I nodded once. “Okay, thanks. I’ll talk to you later, Blaze.”
He shut the lights off in the barn and slid the door closed again, walking with me until he reached his UTV. I climbed the stairs to my back door, and he angled himself into the vehicle. “Sleep well,” he said, then he turned the ignition on the behemoth before I could respond. I answered with a wave since he would never hear me over the rumble of the engine and then walked inside the house.
I didn’t need light to find my bedroom. I’d walked through this house in the dark my entire life. I knew every floorboard that creaked and every corner to avoid with my toes. Once in my room, my hands went to my lips at the memory of his kiss. I closed my eyes and savored the sensation. Why did Blaze kiss me?

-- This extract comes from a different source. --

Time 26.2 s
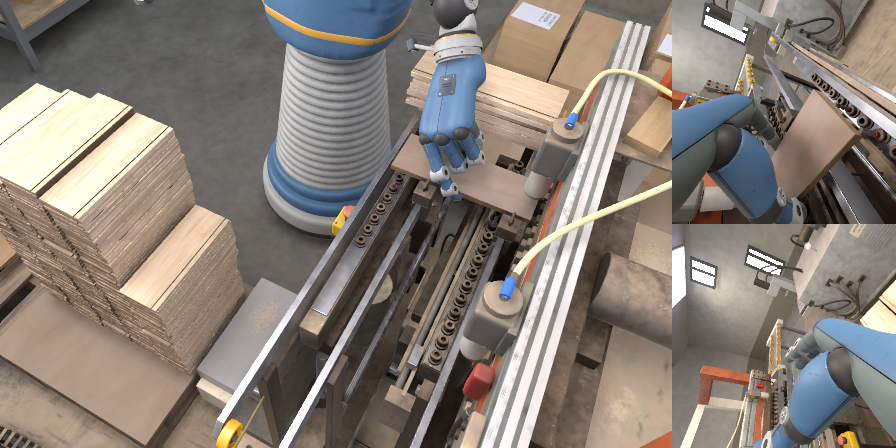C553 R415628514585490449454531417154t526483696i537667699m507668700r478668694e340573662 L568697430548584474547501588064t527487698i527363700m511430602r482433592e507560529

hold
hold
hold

Why did I let him? I wanted to savor the kiss, but I had so many conflicting emotions about it. His kiss smoldered inside me like a latent fire, prohibited from blazing into more by the mere memory of his dead wife.
Sighing, I switched on the lamp by my bed. My breath hitched when I noticed the box sitting there. There was a note stuck on the massager, and I picked it up with a shaking hand. “You might not believe me, but you do deserve kindness. You deserve so much more than you’ve gotten in life, Heaven. I hope you’ll use this because most of all, you deserve a little bit of relief out here on this lonesome plain. Blaze.”
I dropped the note to my lap, and my lip trembled. It was evident to me that Blaze didn’t understand that I was responsible for his wife’s death. If he did, he’d agree that I deserved this hell I’d lived in for five miserable years. The worst part was, there was no end in sight.
I glanced down at the massager on the bed again, and it reminded me that might not be true. At least not for my physical hell. The hell I went to sleep with and woke up to every morning wouldn’t be so easily massaged away, though. Those memories would be my constant companions until the day I died.
It was becoming more apparent every day that I was the only one who understood how much I deserved it.
Seven
The door swung open and closed the way it should after a little bit of adjusting. Satisfied, I opened the window and peeled the stickers off.
“Blaze!” Beau yelled from the front of the house.
“Kitchen!” I yelled back. Unless he was sleeping, Beau was always on full volume.
He jogged in and stopped in his tracks. “What are you doing?”
“Fixing the screen door as you told me to. What are you doing?”
“I told you to fix it, not replace it,” he said, taking a moment to check it out.
“True, but they told me this one is better insulated for winter. We needed a new one anyway. I’m going to replace the wooden door too. I should have time later this fall.”
I packed up my tools and stood again, assessing him. “Something is wrong.”
“Why would anything be wrong?” he asked, ducking his head into the fridge.